WND's original report about Adams' claims has already been made into a YouTube video, getting more than 275,000 hits:
To date, President Obama has still not provided simple, incontrovertible proof of his exact birthplace. That information would be included on his long-form, hospital-generated birth certificate, which Obama has steadfastly refused to release amid a flurry of conflicting reports.
The White House has only proffered on the Internet a "Certification of Live Birth" to assert he was born in Hawaii, but that document was available to children not born in Hawaii at the time of Obama's birth.
Many people remain unaware a child could be born somewhere else and still receive a Hawaii Certification of Live Birth. State law specifically allows "an adult or the legal parents of a minor child" to apply to the health department and, upon unspecified proof, be given the birth document.
"Anyone can get that [Certification of Live Birth]," said Adams. "They are normally given if you give birth at home or while traveling overseas. We have a lot of Asian population [in Hawaii]. It's quite common for people to come back and get that."
As WND reported last July, the Kapi'olani Medical Center trumpeted – then later concealed – a letter allegedly written by President Obama in which he ostensibly declares his birth at the facility.
A photograph taken by the Kapi'olani Medical Center for WND shows a letter allegedly written by President Obama on embossed White House stationery in which he declares the Honolulu hospital to be "the place of my birth." The hospital, after publicizing the letter then refusing to confirm it even existed, is now vouching for its authenticity, but not its content. The White House has yet to verify any aspect of the letter. |
"As a beneficiary of the excellence of the Kapi'olani Medical Center – the place of my birth – I am pleased to add my voice to your chorus of supporters," Obama purportedly wrote.
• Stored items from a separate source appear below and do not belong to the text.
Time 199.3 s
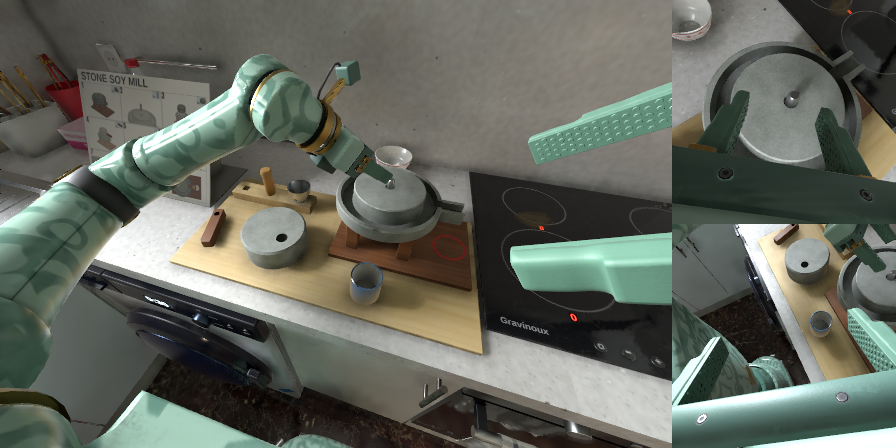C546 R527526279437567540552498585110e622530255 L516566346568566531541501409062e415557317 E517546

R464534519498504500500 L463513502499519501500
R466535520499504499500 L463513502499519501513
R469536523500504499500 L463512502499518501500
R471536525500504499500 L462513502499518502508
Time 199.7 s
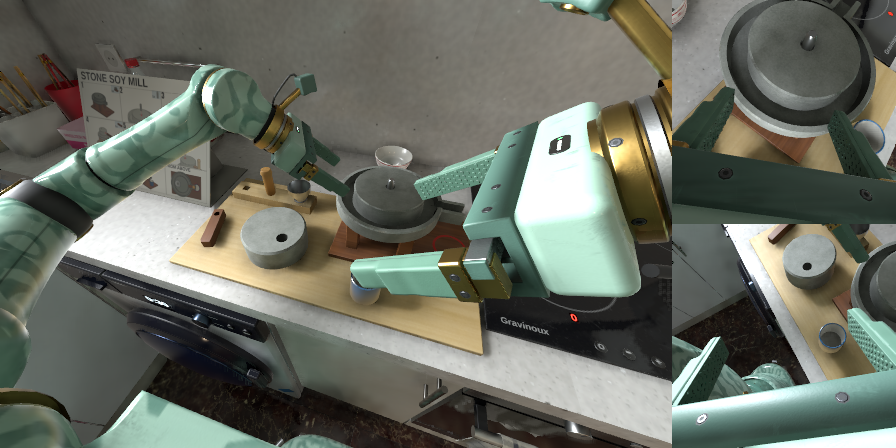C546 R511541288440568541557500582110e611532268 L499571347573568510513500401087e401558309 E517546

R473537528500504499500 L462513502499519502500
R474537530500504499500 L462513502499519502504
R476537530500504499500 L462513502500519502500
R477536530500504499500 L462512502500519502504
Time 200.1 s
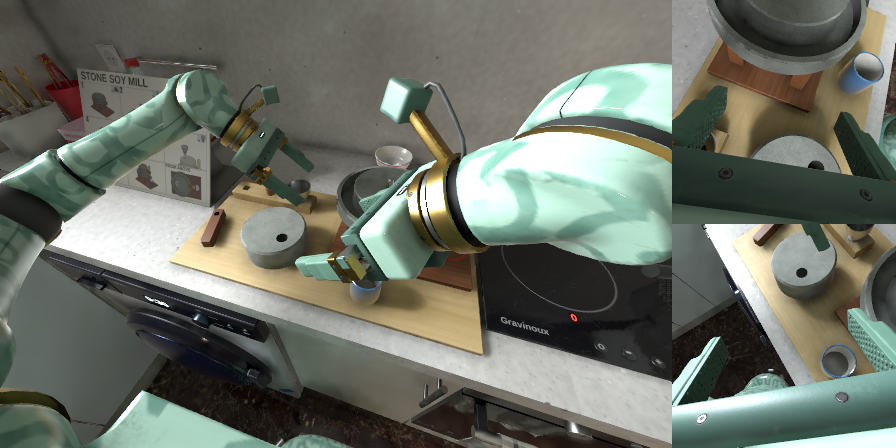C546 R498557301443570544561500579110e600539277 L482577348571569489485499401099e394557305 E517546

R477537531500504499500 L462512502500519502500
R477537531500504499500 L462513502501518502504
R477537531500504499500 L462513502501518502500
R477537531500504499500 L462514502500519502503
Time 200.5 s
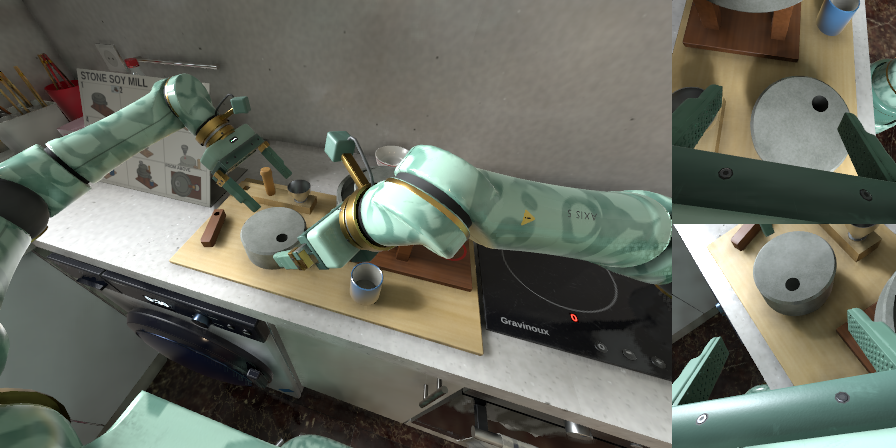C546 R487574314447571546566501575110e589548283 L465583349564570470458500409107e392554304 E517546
This excerpt from the alleged Obama letter is perhaps the first formal declaration from the president about his exact birthplace. The White House has still not confirmed if the letter or its contents are authentic. |
But the authenticity of that letter remains in doubt. Since WND raised questions about the veracity of the letter itself and its content, the White House has refused to say if the message is real and if its text originated with the president.
Besides his actual birth documentation, documentation that remains concealed for Obama includes kindergarten records, Punahou school records, Occidental College records, Columbia University records, Columbia thesis, Harvard Law School records, Harvard Law Review articles, scholarly articles from the University of Chicago, passport, medical records, his files from his years as an Illinois state senator, his Illinois State Bar Association records, any baptism records, and his adoption records.